Bedenk dat de gebieden van de ruimte vol zijn met ontelbare hiërarchieën, bestaand of opgebouwd uit evoluerende, groeiende wezens, d.w.z. uit lerende entiteiten, vanaf wat wij mensen in onze blindheid het ‘hoogste’ noemen – want er is geen ‘hoogste’, al moeten we een naam geven aan het verhevenste dat we ons kunnen voorstellen – naar omlaag, via ontelbare stadia, of gebieden of sferen van wezens in de zichtbare en onzichtbare werelden, tot eindeloos ver onder de mens.
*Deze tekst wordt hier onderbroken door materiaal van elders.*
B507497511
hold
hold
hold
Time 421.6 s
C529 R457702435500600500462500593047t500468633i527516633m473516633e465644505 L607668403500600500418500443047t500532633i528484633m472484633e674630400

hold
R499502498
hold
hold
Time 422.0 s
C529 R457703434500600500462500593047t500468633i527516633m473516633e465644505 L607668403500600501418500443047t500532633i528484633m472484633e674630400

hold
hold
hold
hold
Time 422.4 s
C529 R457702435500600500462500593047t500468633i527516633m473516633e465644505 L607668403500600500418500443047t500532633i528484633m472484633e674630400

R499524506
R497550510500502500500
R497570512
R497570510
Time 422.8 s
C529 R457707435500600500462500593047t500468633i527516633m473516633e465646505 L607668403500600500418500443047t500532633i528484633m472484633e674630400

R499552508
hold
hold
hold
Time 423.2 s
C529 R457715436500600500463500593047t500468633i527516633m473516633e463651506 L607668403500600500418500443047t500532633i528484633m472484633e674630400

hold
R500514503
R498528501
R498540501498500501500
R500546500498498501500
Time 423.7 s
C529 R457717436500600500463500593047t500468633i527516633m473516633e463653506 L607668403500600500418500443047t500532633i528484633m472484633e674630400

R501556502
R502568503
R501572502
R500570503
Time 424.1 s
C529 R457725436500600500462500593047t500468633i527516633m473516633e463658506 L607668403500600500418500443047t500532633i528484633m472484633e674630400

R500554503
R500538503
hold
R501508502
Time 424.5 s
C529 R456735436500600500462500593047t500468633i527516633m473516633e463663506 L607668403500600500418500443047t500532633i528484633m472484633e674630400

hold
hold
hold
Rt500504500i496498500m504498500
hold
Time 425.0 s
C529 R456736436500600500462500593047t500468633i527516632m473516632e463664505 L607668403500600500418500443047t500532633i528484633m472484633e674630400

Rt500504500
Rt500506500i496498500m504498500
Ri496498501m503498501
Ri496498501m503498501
Het heelal is vol goden en wezens die hoger zijn, omdat ze edeler dan goden zijn; en wij mensen zijn slechts één familie, één kleine hiërarchie, verenigd in de organische levenssfeer of het wezen van wat wij het heelal noemen; en dit heelal is op zijn beurt bij wijze van spreken slechts één kosmische cel in de organische levenssfeer of het wezen van het grenzeloze. Elke hiërarchie in de ruimte bevindt zich binnen de omringende en beperkende begrenzing van een grotere en verhevener hiërarchie; en deze grotere en verhevener hiërarchie is op haar beurt opgenomen in of wordt omvat door een nog verhevener dan deze, enzovoort, eeuwig in een opgaande lijn.